Some areas are begin re-gentrified. That means they are sick of the purple houses, cars on the lawn, sofas on the porch, unpaired broken windows, etc. To correct this, they are engaging in somewhat strict code enforcement. It is the only way to make an awful area nice again. So, if you want to be left alone to do as you will, you do not want to be in an area that is on the upswing. They tend to be even more strict than already nice areas. They have to enforce evenly, so your purple house cannot be tolerated any mroe than the junk cars on the front lawn - if a purple house is not allowed. There are many places where the color of your house is not a concern, but you will have to maintain it and follow other rules. It is my understanding you want a place where you will be left alone to do as you please. Such areas exist, but many of them are not in places where you would live very long.

On the other hand, you do not want to be in an area where you need to surround your property with razor wire and buy six dobermans trained to kill.

It may be tough to find what you are looking for.

Del Ray might be such a place. It is basically empty. You do need security though. Del Rey is going to change dramatically with the construction of the Gordie Howe Bridge. No one can reasonably predict what it will be like two years after the bridge is completed.

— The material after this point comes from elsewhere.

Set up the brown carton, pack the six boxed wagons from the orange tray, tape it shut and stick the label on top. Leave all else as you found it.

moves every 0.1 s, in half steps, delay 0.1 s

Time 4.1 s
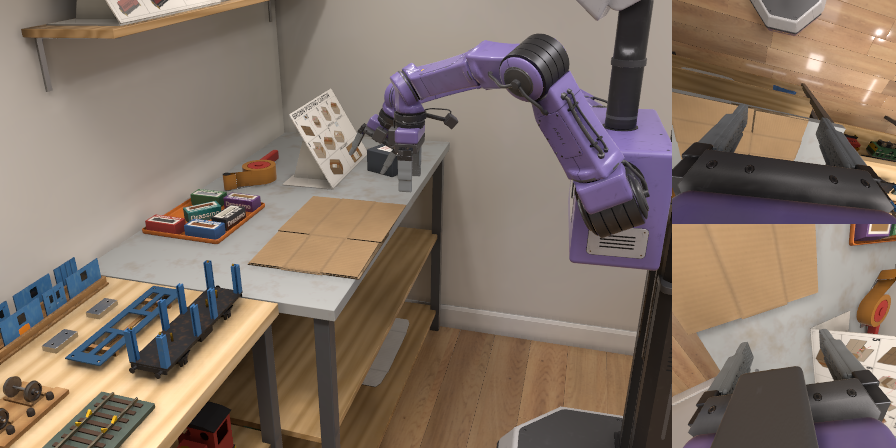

Some place like Corktown, while safer and more in the fun zone is not going to have the live and let live attitude I think you are looking for. There are trying to attract more re-gentrification to the area, purple houses and eclectic lawn sculptures made of car parts, are not the kind of thing they want there.

Maybe you could buy those geodesic dome houses/buildings just outside of Corktown. It does not seem likely anyone will care what you do there, at least not for a while. Perhaps there is something available in the Heidelberg Project area, not sure.

Realistically, it sounds like for what you want, you might be better off in a rural area.

As for growing pot, I think you will need a license and inspections,etc. You will also have to be careful about not letting it be known and protecting your place form theft. That is a huge attraction for the criminal element.